In the process, we’ll learn about creating variables, basic arithmetic functions, conditional statements, for loops, and writing functions in R.
How to follow along in this tutorial
In the rest of this post, I’ll present snippets of R code followed by the output generated from those snippets. You can follow along by launching the RStudio software you installed in Getting Started with Coding in R (Part 1) and typing each snippet into the Console window. Typing directly into the console is a great way to learn and work through the code on your own.
Making a coding plan
Let’s start by breaking down our task into smaller steps. We’ll need to figure out how to do the following.
- Model a single coin flip in R
- Create variables to count the total number of heads and tails flipped
- Conditionally increase the count for the heads or tails variables depending on whether we flipped a head or a tail on the last coin flip
- Combine these into a function that takes in the number of coin flips and outputs the number of heads and tails flipped
If you’re new to coding in R, this might sound like a lot so let’s go over each of these steps one by one.
Step 1 - How do you model a coin flip in R?
This is probably the hardest part of this task but it won’t be hard for us because R already has a built-in function for doing this! In fact, R has many built-in functions and packages for implementing popular methods for data analysis and machine learning. This is why R is such a great language to start with when learning and exploring statistics and data science!

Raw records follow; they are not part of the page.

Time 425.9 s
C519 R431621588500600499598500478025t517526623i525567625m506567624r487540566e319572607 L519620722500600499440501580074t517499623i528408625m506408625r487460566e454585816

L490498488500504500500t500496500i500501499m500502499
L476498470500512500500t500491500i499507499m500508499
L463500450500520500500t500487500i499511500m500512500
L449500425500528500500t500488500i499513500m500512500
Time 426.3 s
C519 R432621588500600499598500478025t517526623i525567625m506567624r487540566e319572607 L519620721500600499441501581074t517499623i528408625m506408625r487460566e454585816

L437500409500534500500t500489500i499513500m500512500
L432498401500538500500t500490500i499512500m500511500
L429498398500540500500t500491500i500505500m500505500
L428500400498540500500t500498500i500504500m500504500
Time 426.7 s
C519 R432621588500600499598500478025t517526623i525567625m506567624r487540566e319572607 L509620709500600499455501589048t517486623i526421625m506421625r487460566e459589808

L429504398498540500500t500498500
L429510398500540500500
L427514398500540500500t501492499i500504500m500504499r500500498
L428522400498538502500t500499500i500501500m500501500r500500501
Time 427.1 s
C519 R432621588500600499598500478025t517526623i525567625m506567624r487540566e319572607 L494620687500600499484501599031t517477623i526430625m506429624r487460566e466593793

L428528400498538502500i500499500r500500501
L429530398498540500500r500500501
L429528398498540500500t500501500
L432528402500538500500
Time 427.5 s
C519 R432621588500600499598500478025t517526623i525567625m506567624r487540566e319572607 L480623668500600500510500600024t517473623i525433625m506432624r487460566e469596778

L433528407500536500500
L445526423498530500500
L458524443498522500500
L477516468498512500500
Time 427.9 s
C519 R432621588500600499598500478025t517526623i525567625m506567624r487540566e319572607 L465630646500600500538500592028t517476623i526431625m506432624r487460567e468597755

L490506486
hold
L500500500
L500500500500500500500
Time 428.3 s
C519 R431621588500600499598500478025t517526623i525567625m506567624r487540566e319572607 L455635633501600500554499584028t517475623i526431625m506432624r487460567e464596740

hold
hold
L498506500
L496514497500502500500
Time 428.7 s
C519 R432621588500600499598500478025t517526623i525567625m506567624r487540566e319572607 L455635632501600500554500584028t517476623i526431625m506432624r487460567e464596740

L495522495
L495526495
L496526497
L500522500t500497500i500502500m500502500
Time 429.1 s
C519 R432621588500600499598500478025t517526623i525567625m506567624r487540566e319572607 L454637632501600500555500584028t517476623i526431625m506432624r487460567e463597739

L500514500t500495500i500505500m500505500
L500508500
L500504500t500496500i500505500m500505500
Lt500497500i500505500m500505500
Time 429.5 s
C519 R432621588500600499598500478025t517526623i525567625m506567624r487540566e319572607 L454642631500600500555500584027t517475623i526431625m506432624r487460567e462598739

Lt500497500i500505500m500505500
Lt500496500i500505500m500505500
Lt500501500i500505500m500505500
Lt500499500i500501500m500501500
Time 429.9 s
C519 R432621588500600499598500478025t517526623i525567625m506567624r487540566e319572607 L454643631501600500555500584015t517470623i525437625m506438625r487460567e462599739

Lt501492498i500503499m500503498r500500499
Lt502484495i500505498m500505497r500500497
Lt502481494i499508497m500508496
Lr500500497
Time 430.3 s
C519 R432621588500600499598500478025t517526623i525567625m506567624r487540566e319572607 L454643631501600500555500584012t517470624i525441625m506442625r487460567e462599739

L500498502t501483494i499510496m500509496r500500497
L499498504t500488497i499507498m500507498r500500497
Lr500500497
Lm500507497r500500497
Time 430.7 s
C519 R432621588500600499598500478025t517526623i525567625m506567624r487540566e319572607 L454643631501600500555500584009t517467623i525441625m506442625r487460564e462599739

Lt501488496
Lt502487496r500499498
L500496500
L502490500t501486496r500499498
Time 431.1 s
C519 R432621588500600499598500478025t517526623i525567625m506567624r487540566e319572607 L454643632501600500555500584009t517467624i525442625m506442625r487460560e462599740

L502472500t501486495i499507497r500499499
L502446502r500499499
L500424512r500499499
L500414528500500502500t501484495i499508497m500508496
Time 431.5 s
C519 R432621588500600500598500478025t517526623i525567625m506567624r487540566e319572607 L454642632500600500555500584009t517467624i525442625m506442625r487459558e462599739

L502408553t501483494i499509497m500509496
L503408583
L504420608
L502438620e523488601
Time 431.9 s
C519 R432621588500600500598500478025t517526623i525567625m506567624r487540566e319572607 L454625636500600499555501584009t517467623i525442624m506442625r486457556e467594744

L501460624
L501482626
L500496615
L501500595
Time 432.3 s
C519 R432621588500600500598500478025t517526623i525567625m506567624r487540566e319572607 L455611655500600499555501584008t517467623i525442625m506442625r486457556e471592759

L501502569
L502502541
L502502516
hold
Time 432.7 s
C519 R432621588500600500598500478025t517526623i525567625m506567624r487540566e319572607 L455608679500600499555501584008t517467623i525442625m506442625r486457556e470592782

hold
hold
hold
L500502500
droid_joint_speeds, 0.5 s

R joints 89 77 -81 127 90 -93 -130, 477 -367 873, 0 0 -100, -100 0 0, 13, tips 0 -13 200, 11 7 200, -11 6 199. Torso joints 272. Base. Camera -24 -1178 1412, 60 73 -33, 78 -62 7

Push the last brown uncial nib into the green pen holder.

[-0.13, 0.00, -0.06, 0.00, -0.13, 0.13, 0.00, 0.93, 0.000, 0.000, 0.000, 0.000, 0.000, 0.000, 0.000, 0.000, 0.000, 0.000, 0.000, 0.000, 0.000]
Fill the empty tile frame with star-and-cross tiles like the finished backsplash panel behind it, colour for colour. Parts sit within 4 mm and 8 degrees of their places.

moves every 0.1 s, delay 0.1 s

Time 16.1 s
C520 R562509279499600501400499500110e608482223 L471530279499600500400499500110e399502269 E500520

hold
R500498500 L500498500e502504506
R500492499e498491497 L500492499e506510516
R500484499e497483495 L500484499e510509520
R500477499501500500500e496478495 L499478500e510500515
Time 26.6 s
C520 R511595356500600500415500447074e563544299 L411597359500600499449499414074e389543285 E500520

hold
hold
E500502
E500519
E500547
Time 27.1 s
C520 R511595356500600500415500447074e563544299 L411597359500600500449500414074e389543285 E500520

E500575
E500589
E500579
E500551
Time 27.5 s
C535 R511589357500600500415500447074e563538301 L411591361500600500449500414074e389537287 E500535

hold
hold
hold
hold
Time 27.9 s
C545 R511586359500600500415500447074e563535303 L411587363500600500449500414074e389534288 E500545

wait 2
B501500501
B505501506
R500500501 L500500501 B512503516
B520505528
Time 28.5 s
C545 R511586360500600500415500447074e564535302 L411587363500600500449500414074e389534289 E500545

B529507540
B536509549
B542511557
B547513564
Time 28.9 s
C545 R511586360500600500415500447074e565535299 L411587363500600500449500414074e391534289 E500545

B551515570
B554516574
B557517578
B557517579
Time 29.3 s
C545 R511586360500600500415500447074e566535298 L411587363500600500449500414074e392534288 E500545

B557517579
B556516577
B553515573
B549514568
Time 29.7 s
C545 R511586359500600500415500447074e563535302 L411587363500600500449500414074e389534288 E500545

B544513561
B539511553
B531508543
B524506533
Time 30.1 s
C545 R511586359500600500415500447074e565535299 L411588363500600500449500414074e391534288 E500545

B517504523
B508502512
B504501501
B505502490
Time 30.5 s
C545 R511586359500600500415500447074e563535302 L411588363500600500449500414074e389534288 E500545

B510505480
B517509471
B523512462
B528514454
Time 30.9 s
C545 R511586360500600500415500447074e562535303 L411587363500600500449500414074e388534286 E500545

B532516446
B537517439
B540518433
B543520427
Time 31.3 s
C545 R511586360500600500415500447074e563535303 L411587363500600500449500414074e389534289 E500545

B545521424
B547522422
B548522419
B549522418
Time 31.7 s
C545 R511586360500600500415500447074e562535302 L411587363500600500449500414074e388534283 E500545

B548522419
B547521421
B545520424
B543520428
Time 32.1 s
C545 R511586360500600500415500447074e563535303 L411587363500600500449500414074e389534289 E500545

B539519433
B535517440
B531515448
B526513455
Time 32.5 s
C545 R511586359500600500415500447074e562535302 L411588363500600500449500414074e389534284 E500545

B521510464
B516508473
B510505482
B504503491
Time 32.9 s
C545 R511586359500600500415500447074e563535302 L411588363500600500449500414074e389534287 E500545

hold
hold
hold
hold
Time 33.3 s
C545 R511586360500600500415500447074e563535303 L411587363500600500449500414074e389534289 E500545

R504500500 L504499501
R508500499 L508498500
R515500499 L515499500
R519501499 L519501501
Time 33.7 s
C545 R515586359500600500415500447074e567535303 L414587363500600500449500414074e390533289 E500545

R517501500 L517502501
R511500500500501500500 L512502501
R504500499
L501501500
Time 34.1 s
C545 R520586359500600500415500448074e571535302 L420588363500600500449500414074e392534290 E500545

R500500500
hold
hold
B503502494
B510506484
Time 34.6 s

The built-in function that models a single coin flip is the rbinom(1, 1, 0.5)
function. If you want to know more about the rbinom
function, you can read its documentation from the Help tab. To do that, let’s pull up the documentation for rbinom
by typing the following into the console.
?rbinom
In RStudio, the documentation for a function shows up in the Help tab whenever you type ?
followed by the function name into the console.
How to use the rbinom
function
The rbinom
function simulates a random variable from the binomial distribution. We won’t go into the technical details in this post but it’s still helpful to walk through how to use this function.
Under the Usage section of its documentation, we see rbinom(n, size, prob)
. This means that the rbinom
function takes in three inputs: n, size, and prob. The Arguments section of the documentation provides details on each of these inputs.
We see that n refers to the number of observations. In our context, this is the number of coins we want to flip. Since we want to flip a single coin, we’ll set n to \(1\).
Next, we see that size indicates the number of trials. For us, this is the number of times we want to flip that one coin. For now, let’s say we want to flip that one coin once. So we’ll also set size to \(1\).
Finally, we see that prob refers to the probability of success on each trial. In our context, we could define success as either flipping a head or flipping a tail. This is completely up to us. To keep things simple, we’ll follow convention for now and say that success is defined by flipping a head. Since we want to flip a fair coin (that means that we’re equally likely to flip a head or a tail), we’ll set prob to \(0.5\). That way, we have a \(50\) percent chance of flipping a head and a \(50\) percent chance of flipping a tail.
Using these input arguments, we arrive at rbinom(n=1, size=1, prob=0.5)
. We can also type this into the console as rbinom(1, 1, 0.5)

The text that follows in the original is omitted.